I don't want to get too caught up into the Presidential-level references. But Obama's 2008 campaign was generally perceived as a progressive work, particularly compared to his establishment Dem rival Hillary Clinton. But in his policy priorities, he quickly proved to be on board with the chronic centrism. And is still there in 2020, when he helped in the emergency operation to consolidate the donors quickly around Joe Biden. Biden's record, if it can be fairly called centrist at all, is a centrism titled toward the conservative side.

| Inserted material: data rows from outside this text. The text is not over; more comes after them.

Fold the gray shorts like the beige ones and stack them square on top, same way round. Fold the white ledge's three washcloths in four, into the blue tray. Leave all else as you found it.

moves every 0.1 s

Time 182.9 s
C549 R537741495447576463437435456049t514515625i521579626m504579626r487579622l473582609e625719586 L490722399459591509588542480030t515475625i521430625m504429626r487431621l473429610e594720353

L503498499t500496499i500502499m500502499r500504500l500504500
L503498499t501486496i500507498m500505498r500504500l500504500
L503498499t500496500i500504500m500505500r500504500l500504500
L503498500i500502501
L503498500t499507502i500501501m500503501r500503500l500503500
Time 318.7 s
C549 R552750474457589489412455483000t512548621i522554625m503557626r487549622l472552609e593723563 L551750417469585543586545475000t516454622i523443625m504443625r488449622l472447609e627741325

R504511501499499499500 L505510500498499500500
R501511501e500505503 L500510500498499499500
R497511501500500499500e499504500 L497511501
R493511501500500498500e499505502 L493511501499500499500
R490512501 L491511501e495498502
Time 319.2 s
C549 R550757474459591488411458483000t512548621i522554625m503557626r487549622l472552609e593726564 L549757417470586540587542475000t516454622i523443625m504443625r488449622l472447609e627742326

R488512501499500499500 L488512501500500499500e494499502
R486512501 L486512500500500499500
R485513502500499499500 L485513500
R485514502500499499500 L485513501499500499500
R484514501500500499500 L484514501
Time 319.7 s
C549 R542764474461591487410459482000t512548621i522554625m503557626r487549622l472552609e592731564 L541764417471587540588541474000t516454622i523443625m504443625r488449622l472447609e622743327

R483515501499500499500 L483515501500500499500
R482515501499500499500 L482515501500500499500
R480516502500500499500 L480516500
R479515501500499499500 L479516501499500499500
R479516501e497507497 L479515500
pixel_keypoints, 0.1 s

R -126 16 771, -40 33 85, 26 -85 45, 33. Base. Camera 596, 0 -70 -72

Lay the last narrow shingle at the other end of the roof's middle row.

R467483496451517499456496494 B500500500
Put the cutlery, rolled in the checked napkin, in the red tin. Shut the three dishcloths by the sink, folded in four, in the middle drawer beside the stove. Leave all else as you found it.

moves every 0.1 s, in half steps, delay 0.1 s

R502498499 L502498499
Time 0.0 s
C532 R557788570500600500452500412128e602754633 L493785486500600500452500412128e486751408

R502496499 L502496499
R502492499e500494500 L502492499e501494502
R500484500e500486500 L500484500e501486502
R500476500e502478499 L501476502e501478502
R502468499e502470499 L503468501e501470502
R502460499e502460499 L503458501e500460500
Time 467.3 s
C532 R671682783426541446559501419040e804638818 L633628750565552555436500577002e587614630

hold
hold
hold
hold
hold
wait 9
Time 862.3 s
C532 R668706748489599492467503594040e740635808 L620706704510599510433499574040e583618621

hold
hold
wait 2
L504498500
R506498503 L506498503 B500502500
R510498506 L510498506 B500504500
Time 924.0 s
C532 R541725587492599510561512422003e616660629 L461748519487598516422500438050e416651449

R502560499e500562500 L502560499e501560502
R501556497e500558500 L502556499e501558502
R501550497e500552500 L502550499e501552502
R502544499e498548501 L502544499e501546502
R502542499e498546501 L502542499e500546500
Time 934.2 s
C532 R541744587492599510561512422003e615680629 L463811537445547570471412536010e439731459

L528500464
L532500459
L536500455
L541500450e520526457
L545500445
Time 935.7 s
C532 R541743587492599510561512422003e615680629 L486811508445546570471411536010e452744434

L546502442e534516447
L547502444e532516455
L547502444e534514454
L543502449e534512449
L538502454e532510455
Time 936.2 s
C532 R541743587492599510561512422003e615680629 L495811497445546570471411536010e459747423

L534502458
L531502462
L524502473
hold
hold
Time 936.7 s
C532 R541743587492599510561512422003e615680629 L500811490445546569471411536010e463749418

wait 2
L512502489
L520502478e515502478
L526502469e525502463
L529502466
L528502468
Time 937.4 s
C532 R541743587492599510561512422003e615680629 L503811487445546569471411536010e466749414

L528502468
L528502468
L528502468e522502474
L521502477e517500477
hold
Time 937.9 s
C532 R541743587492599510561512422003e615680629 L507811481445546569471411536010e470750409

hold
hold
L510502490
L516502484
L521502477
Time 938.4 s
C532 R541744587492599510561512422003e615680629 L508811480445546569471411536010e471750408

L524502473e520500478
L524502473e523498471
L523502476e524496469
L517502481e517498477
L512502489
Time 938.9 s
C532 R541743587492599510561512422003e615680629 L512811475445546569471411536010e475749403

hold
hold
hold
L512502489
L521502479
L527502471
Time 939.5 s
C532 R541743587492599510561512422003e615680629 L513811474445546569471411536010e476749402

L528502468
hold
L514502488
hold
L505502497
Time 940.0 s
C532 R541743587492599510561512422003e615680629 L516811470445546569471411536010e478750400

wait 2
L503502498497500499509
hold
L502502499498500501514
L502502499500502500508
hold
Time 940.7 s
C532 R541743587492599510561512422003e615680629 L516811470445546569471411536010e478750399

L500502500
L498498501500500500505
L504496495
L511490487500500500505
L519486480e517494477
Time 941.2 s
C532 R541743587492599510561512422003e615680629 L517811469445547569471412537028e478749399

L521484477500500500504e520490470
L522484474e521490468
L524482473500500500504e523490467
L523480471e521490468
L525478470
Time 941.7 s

Donor influence and the steady increase of massive amounts of money in politics, particularly since Citizens United decision in 2010, has been the most important influence in this asymmetric polarization process. But some of it is also due to the duck-and-cover style the Democrats have developed, in which they embrace Republican framing of issues and a general duck-and-cover impulse they can't shake:
A final thought on Carter's deregulation policy in 1976-80. On the whole, it was clearly a bad general direction. But the Democrats' position on deregulation at that time was not simply surrender to business lobbies. It was also one of the response to the inflation that seemed to be intractable, the idea being that establishing more price competition could restrain inflationary pressures. Even figures clearly identified at the time as being on the pro-labor left of the party, including Ted Kennedy and Fred Harris, also adopted some form of this approach.
Jimmy Carter is also a special case, because after his Presidency, he has become a figure possibly more respected for his stances, which at times look radical in comparison to those of timid duck-and-cover Democrats. For instance, his book Our Endangered Values: America's Moral Crisis (2005) was a more searing indictment of the Cheney-Bush Administration that established Democrats in Congress could muster. He has said publicly that he voted for Bernie Sanders in 2016, although in 2020 he expressed concern that both Biden and Sanders were too old to start a Presidency.